6 thoughts on “Storms in the Petri Dish and One Brazillion Percent Growth”

  1. Jack:
    As always, I enjoy your writing and insight; and, your presentations which are always rich in detail. Thank you for your work.

    I bought a Leaf on April fool’s day 2011. Next year the car will be 5 years old and worth a lot less than the $19,700, including incentives, it cost me to purchase…a reduction in value that I believe is largely caused by the Nissan company, which only sold ICEVs and doesn’t know how to apply policy to EV type cars. I believe they are not thinking though their decisions regarding leasing and battery upgrades…or, just don’t give a damn about their customers. For whatever reason, the result is now a glut of perfectly good used Leafs on the market selling for peanut prices because Nissan has abandoned the idea of providing battery upgrade capability for these older models.

    I find it interesting that initially BMW announced the same policy; but, has since reversed this idea in favor of actually creating standardized battery packs that can be updated and installed in all models across their entire line.

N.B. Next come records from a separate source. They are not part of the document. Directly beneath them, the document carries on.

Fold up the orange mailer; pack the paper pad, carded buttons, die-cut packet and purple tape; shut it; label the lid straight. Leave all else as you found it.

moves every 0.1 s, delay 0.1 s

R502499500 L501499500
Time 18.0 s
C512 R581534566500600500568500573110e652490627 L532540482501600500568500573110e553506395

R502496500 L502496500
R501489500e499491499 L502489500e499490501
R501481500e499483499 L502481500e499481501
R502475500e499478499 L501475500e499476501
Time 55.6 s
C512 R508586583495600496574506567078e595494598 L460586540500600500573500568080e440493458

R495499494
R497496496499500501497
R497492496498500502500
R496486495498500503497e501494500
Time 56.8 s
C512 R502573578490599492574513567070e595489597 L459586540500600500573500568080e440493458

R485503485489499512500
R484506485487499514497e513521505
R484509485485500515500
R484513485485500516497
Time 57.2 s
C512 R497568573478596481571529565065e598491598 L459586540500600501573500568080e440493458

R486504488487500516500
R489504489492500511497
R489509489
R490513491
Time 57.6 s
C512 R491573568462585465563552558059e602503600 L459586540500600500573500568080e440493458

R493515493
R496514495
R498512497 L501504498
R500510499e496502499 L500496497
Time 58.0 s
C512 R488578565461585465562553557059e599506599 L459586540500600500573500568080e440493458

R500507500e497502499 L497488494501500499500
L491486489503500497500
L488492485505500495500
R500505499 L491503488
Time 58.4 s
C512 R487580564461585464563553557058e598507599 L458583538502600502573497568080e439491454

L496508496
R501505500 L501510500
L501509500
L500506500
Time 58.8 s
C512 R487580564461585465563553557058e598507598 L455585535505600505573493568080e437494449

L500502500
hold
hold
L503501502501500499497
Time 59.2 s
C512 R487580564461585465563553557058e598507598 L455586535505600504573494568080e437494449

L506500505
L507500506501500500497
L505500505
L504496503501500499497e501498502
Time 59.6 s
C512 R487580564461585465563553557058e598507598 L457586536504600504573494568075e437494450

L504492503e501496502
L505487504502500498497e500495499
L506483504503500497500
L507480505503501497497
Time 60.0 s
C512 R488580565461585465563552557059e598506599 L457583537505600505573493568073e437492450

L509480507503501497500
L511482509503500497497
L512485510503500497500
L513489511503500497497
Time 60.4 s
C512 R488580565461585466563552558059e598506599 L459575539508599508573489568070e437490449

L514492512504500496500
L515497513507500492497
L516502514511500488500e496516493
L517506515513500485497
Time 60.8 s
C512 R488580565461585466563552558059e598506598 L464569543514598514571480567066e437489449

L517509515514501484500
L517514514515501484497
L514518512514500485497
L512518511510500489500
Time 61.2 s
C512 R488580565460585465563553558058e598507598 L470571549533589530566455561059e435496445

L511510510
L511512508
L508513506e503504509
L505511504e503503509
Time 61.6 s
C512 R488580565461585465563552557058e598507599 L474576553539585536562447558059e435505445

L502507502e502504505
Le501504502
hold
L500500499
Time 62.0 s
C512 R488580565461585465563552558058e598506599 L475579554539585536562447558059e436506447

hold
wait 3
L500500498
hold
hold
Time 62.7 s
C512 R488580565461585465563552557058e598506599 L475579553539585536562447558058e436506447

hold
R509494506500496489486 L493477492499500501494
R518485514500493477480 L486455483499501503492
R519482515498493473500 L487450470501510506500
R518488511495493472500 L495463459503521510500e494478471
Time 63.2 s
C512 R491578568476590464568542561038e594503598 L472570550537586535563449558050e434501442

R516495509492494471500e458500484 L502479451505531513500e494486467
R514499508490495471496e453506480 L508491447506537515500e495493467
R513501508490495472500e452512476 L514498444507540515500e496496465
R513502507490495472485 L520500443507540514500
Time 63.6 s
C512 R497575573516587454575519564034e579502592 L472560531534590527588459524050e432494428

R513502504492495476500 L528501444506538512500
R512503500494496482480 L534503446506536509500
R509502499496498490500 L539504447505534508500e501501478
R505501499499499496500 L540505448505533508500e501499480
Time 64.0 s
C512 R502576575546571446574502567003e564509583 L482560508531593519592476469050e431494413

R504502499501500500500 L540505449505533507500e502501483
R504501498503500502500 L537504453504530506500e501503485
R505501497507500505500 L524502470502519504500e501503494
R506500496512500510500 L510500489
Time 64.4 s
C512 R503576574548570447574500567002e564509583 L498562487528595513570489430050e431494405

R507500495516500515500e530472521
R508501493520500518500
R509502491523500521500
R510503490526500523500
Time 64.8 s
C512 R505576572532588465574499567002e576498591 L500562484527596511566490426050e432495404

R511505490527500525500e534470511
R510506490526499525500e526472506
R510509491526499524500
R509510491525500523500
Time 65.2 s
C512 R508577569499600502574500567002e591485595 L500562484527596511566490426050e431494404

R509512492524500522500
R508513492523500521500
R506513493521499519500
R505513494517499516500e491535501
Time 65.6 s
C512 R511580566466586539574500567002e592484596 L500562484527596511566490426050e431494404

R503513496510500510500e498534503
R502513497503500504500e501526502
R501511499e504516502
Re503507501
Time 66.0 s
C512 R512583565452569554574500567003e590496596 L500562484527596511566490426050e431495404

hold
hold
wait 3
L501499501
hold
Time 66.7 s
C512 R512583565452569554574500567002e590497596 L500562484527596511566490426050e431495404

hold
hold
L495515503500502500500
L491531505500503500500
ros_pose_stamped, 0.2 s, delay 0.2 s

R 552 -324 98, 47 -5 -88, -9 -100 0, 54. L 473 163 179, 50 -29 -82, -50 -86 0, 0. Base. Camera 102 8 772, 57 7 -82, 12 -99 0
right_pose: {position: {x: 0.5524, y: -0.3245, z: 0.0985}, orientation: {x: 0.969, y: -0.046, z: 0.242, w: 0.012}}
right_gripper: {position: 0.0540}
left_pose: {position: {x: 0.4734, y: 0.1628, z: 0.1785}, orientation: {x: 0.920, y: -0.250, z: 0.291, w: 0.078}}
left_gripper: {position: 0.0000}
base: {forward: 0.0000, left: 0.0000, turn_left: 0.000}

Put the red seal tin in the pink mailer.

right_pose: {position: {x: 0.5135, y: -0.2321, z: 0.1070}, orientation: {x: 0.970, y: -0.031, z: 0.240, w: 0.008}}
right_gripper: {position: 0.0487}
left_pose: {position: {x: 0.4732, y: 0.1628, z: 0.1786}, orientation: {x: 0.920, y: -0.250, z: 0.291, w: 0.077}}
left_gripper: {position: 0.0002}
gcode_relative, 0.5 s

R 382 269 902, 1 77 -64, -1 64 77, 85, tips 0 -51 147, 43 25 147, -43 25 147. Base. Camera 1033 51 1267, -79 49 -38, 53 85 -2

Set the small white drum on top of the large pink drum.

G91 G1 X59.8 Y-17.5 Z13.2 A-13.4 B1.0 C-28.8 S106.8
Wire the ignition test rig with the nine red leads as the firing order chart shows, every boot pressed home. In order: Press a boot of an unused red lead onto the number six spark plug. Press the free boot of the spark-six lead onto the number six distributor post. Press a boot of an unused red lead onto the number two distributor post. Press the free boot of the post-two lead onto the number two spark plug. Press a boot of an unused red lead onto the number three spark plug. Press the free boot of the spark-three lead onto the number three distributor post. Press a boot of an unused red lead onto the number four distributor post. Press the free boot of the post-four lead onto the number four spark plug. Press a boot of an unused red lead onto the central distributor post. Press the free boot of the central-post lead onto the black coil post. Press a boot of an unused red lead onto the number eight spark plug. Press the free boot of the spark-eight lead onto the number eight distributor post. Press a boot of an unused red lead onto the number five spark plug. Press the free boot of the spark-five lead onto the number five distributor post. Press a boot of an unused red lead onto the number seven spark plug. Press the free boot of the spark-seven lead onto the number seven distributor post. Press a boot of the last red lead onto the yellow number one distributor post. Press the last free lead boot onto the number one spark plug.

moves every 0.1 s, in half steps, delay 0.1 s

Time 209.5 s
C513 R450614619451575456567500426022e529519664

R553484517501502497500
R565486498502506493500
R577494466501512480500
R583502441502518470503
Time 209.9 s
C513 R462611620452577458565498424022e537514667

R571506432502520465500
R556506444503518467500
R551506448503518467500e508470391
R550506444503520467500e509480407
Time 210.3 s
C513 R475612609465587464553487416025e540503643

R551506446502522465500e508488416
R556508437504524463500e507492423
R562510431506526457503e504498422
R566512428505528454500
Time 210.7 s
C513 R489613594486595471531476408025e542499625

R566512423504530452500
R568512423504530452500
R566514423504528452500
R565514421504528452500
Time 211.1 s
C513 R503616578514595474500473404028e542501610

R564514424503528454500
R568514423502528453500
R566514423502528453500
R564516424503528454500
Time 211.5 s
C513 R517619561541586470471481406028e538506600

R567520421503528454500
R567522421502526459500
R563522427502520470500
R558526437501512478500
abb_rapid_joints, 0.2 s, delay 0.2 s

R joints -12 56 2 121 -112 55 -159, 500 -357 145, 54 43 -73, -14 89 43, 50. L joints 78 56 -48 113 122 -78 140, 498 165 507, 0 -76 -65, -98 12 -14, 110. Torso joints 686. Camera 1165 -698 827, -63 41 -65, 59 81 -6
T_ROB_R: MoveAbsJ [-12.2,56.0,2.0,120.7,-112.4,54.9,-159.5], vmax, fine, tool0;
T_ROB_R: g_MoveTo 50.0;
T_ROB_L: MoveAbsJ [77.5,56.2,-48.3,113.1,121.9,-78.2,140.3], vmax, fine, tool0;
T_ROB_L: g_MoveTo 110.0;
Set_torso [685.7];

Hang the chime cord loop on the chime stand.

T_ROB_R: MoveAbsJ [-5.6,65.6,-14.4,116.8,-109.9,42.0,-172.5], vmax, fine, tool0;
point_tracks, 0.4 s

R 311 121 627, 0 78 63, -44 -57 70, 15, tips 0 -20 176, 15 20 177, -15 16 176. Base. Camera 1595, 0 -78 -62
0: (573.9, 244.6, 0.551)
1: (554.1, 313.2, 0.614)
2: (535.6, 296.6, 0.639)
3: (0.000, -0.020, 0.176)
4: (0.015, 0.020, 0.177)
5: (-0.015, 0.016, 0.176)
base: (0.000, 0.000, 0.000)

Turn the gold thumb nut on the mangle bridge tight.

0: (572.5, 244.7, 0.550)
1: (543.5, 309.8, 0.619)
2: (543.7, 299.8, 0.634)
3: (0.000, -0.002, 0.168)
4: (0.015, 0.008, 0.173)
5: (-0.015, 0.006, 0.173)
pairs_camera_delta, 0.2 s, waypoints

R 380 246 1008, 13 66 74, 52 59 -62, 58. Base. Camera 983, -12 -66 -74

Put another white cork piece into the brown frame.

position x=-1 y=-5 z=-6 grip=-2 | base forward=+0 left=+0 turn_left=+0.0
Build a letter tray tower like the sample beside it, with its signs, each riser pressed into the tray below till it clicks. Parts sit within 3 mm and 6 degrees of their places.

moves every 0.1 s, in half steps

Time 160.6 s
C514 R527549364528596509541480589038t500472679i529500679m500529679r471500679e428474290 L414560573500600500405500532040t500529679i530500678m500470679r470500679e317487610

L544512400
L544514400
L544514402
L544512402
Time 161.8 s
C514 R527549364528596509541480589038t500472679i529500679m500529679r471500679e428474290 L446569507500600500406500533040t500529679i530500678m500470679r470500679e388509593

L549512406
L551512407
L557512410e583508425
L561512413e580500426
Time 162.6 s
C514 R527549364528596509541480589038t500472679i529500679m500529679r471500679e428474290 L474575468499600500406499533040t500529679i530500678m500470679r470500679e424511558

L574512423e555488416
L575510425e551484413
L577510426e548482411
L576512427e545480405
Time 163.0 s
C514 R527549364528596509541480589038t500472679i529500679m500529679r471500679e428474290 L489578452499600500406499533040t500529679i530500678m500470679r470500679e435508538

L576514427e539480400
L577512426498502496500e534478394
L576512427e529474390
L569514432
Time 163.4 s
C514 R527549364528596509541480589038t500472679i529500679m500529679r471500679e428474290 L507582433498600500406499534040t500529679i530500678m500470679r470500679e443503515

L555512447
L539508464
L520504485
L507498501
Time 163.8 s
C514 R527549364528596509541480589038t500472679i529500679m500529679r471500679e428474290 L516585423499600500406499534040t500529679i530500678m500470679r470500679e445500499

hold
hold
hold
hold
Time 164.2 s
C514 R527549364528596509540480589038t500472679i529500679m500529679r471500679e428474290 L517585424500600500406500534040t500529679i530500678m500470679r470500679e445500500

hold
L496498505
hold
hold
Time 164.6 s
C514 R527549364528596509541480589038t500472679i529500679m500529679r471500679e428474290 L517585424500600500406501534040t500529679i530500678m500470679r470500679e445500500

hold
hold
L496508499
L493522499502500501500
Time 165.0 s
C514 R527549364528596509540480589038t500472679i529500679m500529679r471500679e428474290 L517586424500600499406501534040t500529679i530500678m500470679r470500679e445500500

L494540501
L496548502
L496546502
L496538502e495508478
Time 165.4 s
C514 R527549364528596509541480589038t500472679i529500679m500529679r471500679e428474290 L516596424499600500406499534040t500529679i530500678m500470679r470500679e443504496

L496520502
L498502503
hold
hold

Tesla, I dare say will continue to support its older model customers with the latest battery technology, while Nissan simply says; All you get is a replacement battery with the same range…take it or leave it!

    I can’t help but believe, there is a market here for a company that can offer longer range updated batteries for the older Leafs; Tesla could do it; and I’ll bet L.G. CHEM could also. Anyway and in the meantime, there are some good buys on the market for used Nissan Leafs that have a lot of life left. And, if a bright DIYer or aftermarket company can solve the CAN code and offer an DIY updated battery kit for good money, these cars might be the best EV buy going.

    Let me say, The current car meets most of my range needs because I don’t drive it over 50-60 miles per trip; however, there are times when it is restrictive because I can’t deviate greatly from a planned route without worrying about those damn turtles.